Design: Data on consenting respondents to the Scottish Health Surveys (SHeSs) 1995-2010 were linked confidentially to routinely collected hospital admission and mortality records. Synthetic observations representing non-respondents were created using general population data. Multiple imputation was performed to compute adjusted alcohol estimates given a range of assumptions about the missing data. Adjusted estimates of mean weekly consumption were additionally calibrated to per-capita alcohol sales data.

Setting: Scotland.

Participants: 13 936 male and 18 021 female respondents to the SHeSs 1995-2010, aged 20-64years.

Measurements: Weekly alcohol consumption, non-, binge- and problem-drinking.

Findings: Initial adjustment for non-response resulted in estimates of mean weekly consumption that were elevated by up to 17.8% [26.5units (18.6-34.4)] compared with corrections based solely on socio-demographic data [22.5 (17.7-27.3)]; other drinking behaviour estimates were little changed.

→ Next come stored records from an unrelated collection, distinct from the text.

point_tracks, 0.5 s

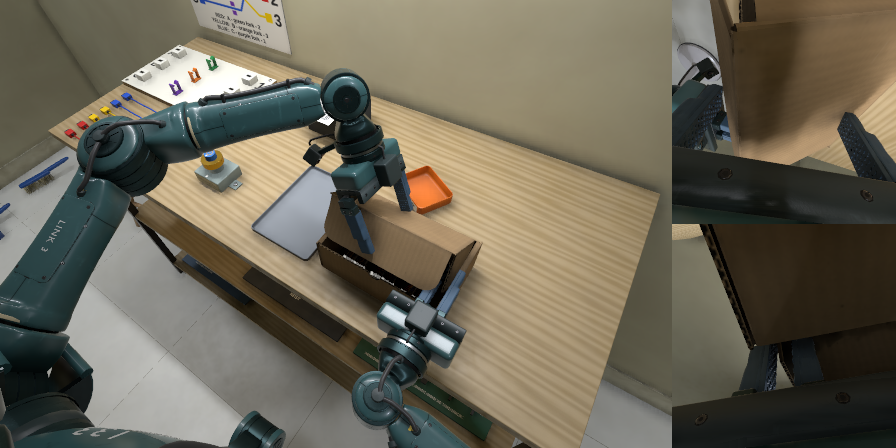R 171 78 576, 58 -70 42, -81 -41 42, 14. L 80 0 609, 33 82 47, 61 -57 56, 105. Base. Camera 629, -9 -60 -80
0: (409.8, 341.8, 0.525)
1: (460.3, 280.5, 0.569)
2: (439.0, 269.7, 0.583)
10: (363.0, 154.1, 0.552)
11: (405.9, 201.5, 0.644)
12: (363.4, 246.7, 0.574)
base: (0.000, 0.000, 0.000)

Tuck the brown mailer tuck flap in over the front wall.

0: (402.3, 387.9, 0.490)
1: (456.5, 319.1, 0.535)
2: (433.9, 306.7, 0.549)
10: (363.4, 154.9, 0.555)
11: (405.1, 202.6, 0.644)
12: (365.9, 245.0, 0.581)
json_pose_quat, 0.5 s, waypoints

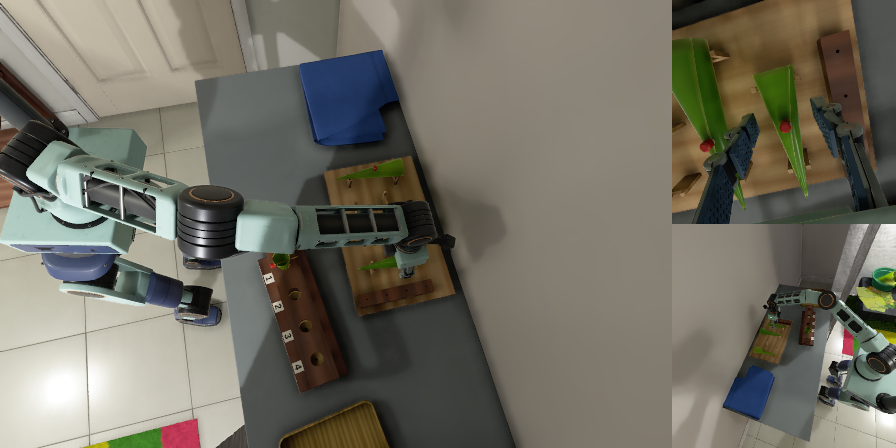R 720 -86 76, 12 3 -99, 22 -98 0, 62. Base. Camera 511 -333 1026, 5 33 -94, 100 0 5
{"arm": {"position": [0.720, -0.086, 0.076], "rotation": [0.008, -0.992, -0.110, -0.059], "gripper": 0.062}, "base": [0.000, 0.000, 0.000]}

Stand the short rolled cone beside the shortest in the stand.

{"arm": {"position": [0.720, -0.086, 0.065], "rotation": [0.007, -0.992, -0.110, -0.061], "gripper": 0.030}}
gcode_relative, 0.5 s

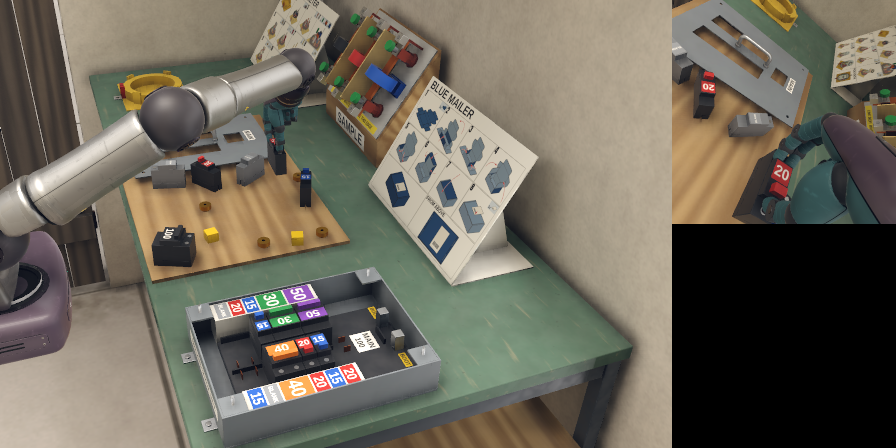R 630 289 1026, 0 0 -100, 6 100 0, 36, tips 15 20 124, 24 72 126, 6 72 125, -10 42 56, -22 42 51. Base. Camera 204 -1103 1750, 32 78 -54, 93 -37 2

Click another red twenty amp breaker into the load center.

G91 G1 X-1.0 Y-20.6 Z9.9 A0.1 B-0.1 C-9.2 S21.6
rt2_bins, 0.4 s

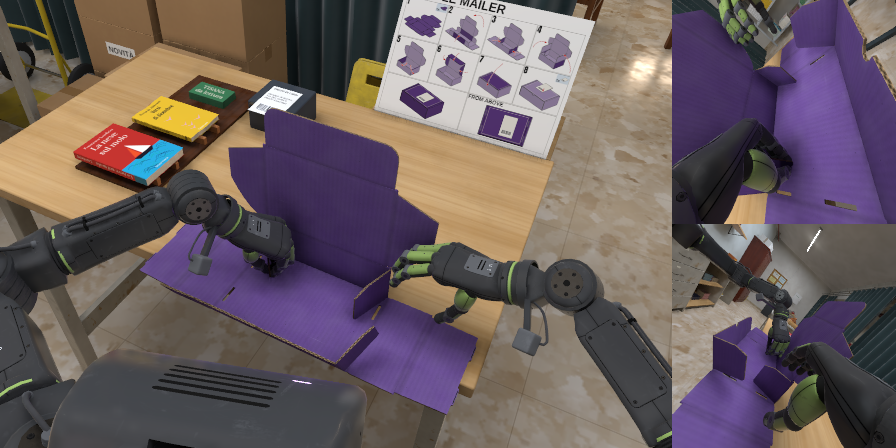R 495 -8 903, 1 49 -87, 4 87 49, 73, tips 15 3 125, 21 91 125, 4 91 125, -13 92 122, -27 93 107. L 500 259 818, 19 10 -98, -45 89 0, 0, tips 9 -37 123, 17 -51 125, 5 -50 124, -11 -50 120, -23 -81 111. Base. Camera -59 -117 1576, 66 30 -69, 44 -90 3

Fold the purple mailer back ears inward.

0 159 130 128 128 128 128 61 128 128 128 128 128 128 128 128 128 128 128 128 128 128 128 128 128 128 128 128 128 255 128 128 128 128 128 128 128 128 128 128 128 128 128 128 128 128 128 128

Under more extreme assumptions the overall difference was up to 53%, and calibrating to sales estimates resulted in up to 88% difference. Increases were especially pronounced among males in deprived areas.

Conclusions: The use of routinely collected health data to reduce bias arising from survey non-response resulted in higher alcohol consumption estimates among working-age males in Scotland, with less impact for females. This new method of bias reduction can be generalized to other surveys to improve estimates of alternative harmful behaviours.